En primer lugar, la Iglesia es una institución de carácter histórico que, por lo tanto, está sujeta al devenir de circunstancias azarosas que pueden desdibujarla. En segundo lugar, ¿qué interés tiene el “reino de Dios” anunciado por la Iglesia del Vaticano II en medio de problemas políticos, sociales y económicos de nuestro país?

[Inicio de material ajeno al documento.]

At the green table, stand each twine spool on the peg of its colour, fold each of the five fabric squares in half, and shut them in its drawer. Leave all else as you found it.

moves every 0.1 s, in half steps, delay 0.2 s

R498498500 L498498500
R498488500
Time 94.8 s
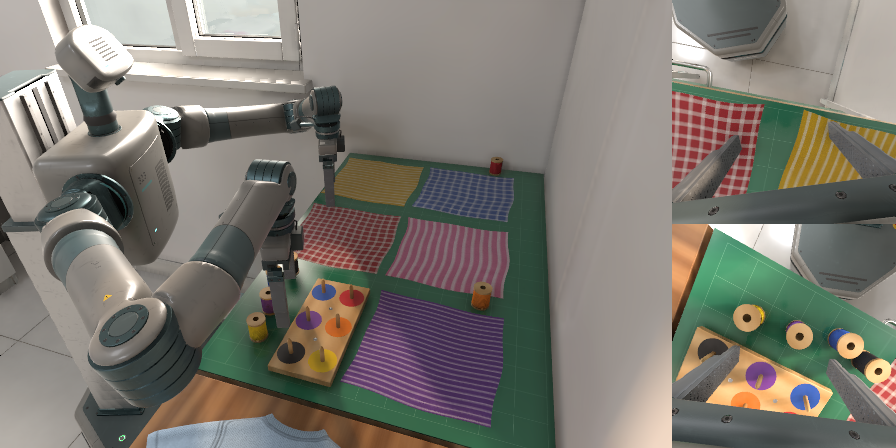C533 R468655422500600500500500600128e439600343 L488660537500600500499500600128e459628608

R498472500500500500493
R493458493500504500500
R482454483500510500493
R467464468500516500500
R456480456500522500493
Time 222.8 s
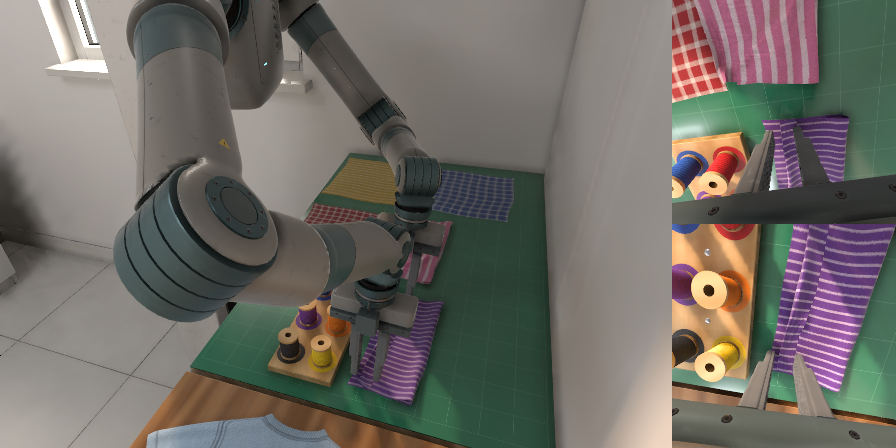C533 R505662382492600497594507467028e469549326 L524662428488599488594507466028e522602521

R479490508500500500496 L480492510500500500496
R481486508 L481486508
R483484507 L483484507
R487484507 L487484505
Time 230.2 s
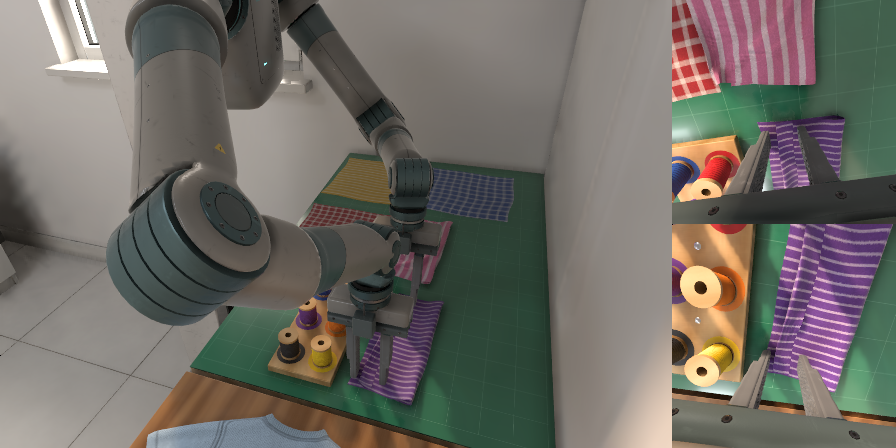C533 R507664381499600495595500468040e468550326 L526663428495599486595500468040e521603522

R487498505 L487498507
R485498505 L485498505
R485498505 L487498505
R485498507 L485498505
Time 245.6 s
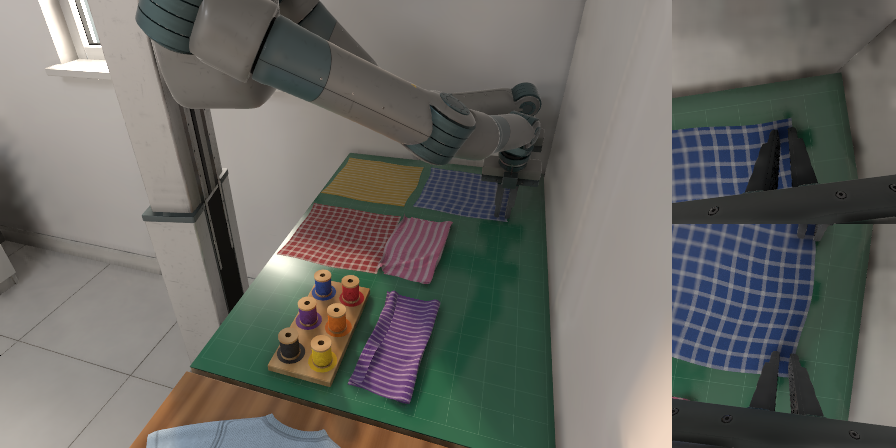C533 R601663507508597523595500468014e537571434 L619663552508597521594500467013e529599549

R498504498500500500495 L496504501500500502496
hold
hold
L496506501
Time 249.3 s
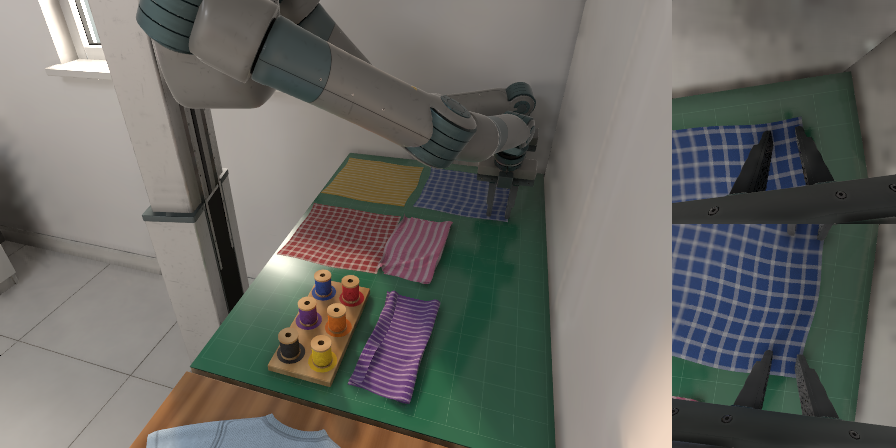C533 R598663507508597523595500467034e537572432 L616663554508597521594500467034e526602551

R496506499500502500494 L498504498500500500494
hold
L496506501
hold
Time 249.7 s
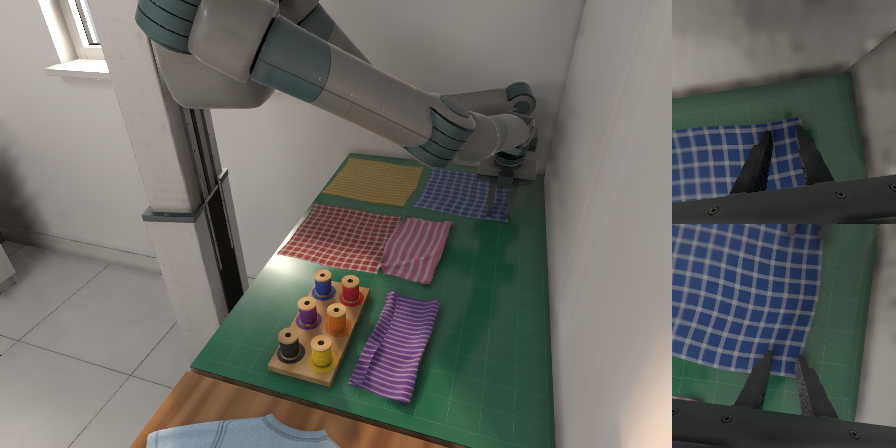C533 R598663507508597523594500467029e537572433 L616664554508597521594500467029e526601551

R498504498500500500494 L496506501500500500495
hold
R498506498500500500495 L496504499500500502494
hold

Al respecto de la primera cuestión, uno también podría preguntarse cómo es posible que una institución que padece las consecuencias de conflictos internos se encuentre en posición de ayudar a otras o de contribuir con el país. Así planteada la cuestión, lo que parece estar en juego es la credibilidad de la Iglesia. En efecto, una crisis de credibilidad hace difícil aceptar el mensaje. ¿Qué hizo el Concilio Vaticano II para desatar este problema en los años 60? En medio de un contexto de búsquedas y de un mundo que aceleraba sus descubrimientos, Vaticano II escogió formular la identidad eclesial en términos de un diálogo bienintencionado con el mundo: la Iglesia debía entender cómo piensan y sienten las personas en el presente.
En diciembre de 1965, se publica el último escrito del Concilio Vaticano II, la constitución pastoral Gaudium et spes. Para algunos estudiosos como Norman Tanner[1], esta Constitución es un resumen de todos los trabajos del Concilio y su aplicación concierne a la vida de la Iglesia así como la que se encuentra fuera de ella. Desde su proemio, aparecen dos elementos de fondo a tener en cuenta. El primero es que el mundo está atravesado por realidades que no tienen el mismo color, es decir por una realidad que supone oposiciones, contradicciones, conflicto. Y el segundo es que al estar la Iglesia en medio del mundo, no puede ser ajena a su historia: “Los gozos y las esperanzas, las tristezas y las angustias de los hombres de nuestro tiempo, sobre todo de los pobres y de cuantos sufren, son a la vez gozos y esperanzas, tristezas y angustias de los discípulos de Cristo” (GS, 1).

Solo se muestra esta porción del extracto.